SC2Stats.net: With this in mind, back in November I got an idea: we don’t actually miss data, we just miss something to elaborate it and get information and possibly knowledge out of it. We know that there are places on the web that host saved matches (i.e. replays), and this is the raw data we need. What we missed is something that, given a replay, tells what was the strategy played: that’s what I tried to do and what I think I did. Once we can infer the build order from a replay, we can see, over a bunch of replays using that same build order, how much success that strategy has. And this is what I did, I ran my ‘build order recognizer’ on over 9000 (pun not intended) ‘pro’ replays and hosted the results on www.sc2stats.net. There you can see, for each race, what are the the most successful build orders, how much they win, how much they are played, etc.
This Is It?: No, actually, that’s just the homepage. If you register yourself on the website (which is completely free, obviously) and you upload your replays, you will have access to features like: - Replay Analysis: you will be able to see the list of the orders you and your opponent gave during the game. - Build Order Statistics: what build orders you play the most, what are your winning strategies on a certain match-up, what opening instead you seem to don’t get along with, etc. - Race and Map Statistics: keep track and visualize your win ratio for each match-up and its trend over time; you can see joint break-downs too (e.g. where you seem to win the most against Zerg). - APM Statistics: check you APMs on each game you played and their average trend over time. - More to come: the website is really new and can be considered a beta at the moment. We plan to add new features that we already have in mind, but we’re also very open to community suggestions; so if you think we miss something important that you want to see in just tell us at feedback@sc2stats.net. I probably also forgot features that are already included so if you see it in person it’s better.
So yeah, this is it. If you have question to ask me or want to let me know what do you think I’ll be here to answer and of course you can contact me at feedback@sc2stats.net, or hit me on BNet (EU, riso.269). And if you want to check the website the URL is www.sc2stats.net of course.
riso
|
Build orders arent the only factor which win games.
|
On February 26 2011 21:33 limonovich wrote: Build orders arent the only factor which win games.

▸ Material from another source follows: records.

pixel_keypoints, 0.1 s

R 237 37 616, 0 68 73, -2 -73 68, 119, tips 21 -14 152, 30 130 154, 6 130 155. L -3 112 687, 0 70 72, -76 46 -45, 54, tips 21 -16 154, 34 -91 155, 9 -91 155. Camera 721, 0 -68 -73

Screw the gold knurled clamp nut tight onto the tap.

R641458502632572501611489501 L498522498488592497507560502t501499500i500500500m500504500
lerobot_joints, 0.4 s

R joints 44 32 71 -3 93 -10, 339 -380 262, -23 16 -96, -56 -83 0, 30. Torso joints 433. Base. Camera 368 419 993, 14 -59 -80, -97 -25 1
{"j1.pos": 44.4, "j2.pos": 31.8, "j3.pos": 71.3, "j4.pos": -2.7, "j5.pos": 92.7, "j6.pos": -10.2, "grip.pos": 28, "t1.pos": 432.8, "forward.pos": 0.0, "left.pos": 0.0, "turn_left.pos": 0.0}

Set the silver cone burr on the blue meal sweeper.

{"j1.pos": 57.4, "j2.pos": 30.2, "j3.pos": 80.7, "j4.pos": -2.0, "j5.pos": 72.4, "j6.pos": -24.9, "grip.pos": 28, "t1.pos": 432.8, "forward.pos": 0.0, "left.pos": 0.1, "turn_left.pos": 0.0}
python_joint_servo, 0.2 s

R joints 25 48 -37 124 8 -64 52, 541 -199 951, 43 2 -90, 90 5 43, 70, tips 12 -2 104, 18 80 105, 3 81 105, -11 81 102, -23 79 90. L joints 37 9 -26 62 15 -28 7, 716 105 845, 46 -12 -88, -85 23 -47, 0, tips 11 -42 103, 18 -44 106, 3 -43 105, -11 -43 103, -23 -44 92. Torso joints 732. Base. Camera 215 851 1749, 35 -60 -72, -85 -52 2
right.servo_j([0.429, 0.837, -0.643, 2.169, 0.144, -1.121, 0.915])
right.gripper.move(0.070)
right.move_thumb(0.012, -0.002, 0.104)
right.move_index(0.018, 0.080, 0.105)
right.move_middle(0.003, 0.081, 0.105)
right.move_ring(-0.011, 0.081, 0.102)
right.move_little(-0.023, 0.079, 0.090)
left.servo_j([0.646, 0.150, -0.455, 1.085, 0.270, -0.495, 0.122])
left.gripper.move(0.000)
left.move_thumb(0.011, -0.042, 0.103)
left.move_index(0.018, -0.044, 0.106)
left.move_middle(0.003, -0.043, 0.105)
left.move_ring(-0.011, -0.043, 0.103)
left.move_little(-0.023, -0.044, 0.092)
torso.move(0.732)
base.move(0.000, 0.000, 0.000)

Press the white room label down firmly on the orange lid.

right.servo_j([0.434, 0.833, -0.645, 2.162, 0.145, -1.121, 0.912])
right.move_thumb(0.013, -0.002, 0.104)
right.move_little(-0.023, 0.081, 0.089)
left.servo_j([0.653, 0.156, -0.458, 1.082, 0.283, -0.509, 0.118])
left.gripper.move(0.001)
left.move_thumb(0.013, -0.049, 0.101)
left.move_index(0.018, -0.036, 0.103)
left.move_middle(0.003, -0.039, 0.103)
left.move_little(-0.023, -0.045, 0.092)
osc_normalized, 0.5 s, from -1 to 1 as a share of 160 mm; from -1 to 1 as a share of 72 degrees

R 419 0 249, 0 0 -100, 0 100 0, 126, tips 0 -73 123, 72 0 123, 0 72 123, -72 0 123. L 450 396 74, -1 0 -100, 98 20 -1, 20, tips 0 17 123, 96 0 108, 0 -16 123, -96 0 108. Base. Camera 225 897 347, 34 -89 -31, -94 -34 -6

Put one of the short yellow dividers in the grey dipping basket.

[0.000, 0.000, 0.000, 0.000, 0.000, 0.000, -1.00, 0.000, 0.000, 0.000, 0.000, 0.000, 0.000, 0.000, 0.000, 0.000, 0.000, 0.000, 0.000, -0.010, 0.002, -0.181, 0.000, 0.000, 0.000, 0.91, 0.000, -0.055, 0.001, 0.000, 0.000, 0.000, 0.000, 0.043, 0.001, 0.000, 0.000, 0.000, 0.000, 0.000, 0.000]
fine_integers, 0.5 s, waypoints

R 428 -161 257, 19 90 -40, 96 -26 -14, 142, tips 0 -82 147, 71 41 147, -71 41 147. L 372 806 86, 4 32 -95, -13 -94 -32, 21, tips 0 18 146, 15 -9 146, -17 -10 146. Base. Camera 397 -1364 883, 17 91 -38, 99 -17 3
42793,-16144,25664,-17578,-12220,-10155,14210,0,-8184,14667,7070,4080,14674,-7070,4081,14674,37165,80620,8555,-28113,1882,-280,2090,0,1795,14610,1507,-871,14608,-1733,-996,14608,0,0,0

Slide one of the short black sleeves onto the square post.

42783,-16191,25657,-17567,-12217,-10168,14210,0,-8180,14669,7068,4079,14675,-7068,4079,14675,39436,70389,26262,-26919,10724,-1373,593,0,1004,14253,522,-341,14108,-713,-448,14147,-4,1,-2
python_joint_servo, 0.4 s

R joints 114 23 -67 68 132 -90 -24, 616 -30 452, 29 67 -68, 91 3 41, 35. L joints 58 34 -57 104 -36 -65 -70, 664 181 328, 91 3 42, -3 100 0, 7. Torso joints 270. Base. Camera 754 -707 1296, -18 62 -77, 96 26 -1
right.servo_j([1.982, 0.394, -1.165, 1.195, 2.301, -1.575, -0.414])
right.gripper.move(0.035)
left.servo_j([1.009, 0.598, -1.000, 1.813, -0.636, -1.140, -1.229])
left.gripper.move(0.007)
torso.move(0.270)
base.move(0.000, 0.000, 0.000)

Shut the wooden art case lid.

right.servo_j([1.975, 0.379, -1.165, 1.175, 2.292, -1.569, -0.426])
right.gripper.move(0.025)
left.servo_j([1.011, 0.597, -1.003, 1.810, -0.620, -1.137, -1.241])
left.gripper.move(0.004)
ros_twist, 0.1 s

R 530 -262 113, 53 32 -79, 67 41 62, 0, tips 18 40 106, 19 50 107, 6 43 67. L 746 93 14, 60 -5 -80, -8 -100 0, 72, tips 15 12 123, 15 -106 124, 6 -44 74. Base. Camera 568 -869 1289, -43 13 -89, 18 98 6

This is true indeed. And this make the statistics on the replays not completely accurate. But you will agree that the build order plays a big role on the winning of a match. So you can say that in 100 replays using the same build order you win 80, probably there is a correlation between the build order and the win ratio. So on a big data set you can be more confident that you can show correct relations between build orders and win ratios. (technically the alpha value of the test decreases with the sample size..)
|
i can 6 pool against a terran on shakuras with far positions and still win even if he walls off. it doesnt mean that 6 pool is a viable strat vs t on shakuras with far spawns.
i agree with the statistics gathering, i just think it can be done a little bit more effectively in order to reach far more solid conclusions.
|
On February 26 2011 21:58 limonovich wrote: i can 6 pool against a terran on shakuras with far positions and still win even if he walls off. it doesnt mean that 6 pool is a viable strat vs t on shakuras with far spawns.
i agree with the statistics gathering, i just think it can be done a little bit more effectively in order to reach far more solid conclusions.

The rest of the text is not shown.